As for Gandalf and the One, I've always thought his refusal to posses it was because he knew it's power was too much for even him to resist, and he feared what one as powerful as he would do with it. IIRC, it's power was described as corrupting, which is consistent with a good vs. evil framing.
With Sauron the secondary factors were order and discipline, two things he was obsessed with, which Melkor took advantage of. His desire to finish what Melkor had started his main desire. Even going so far as to create cults in His name, vague forms of religion in a work largely devoid of references to religion.

What you call 'pillaging, razing of countryside' is progress in the name of the iron fist of industrialization and agriculture, development of technology; progress in a world stifled by the Luddite nature of the Elves and some from the Edain.

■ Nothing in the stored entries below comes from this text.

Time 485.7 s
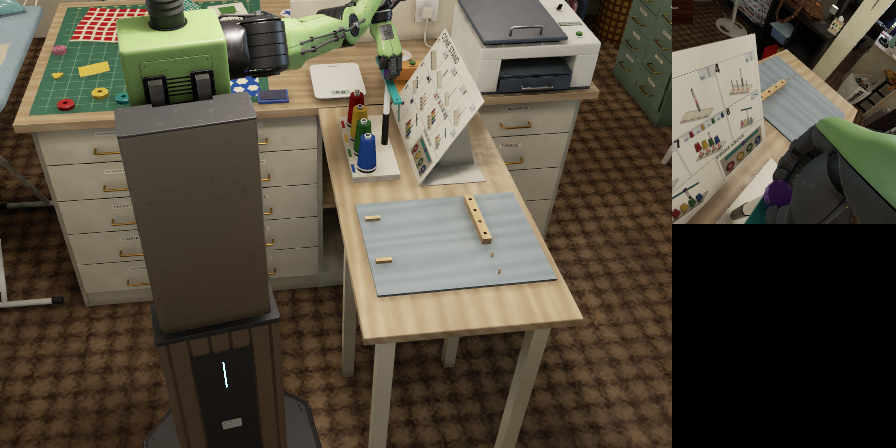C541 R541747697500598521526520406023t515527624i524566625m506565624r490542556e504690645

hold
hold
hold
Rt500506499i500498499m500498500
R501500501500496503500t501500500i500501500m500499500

It's not as basic as simple 'corruption' brought about by the One as the Gyges conundrum (one of the main influences of the One as developed for The Lord of the Rings) above demonstrates. The Rings of Power were conduits, that allowed Sauron to influence the hröar of the Nine Men, who were already susceptible to such influence after some of the early Edain were taken in by Melkor's message (explored in Athrabeth Finrod ah Andreth).

In terms of Gandalf; Tolkien said it best:
Gandalf as Ring-Lord would have been far worse than Sauron. He would have remained 'righteous', but self-righteous. He would have continued to rule and order things for 'good', and the benefit of his subjects according to his wisdom (which was and would have remained great).
What would be construed as good would be obscured beyond reason.

One must also remember the Norse sagas that greatly influenced the Legendarium as a whole. The dominant theme of many of these sagas is moral ambiguity, the Laxdæla saga in particular.
 
Edmond Dantès;47943296 said:
In terms of Gandalf; Tolkien said it best:

What would be construed as good would be obscured beyond reason.

One must also remember the Norse sagas that greatly influenced the Legendarium as a whole. The dominant theme of many of these sagas is moral ambiguity, the Laxdæla saga in particular.

Many thanks, and incredibly helpful as this is pretty much what I'm writing about for my independent project right now.

"Dickerson judges that the choice of a “moral victory” over a more conventional one in which the forces of good use the ring against Sauron, is “one of the choices that characterize the great among Tolkien’s characters.”
 

Edmond Dantès

Dantès the White
Many thanks, and incredibly helpful as this is pretty much what I'm writing about for my independent project right now.

"Dickerson judges that the choice of a “moral victory” over a more conventional one in which the forces of good use the ring against Sauron, is “one of the choices that characterize the great among Tolkien’s characters.”
You're welcome. I'd be interested in reading your project when it's done.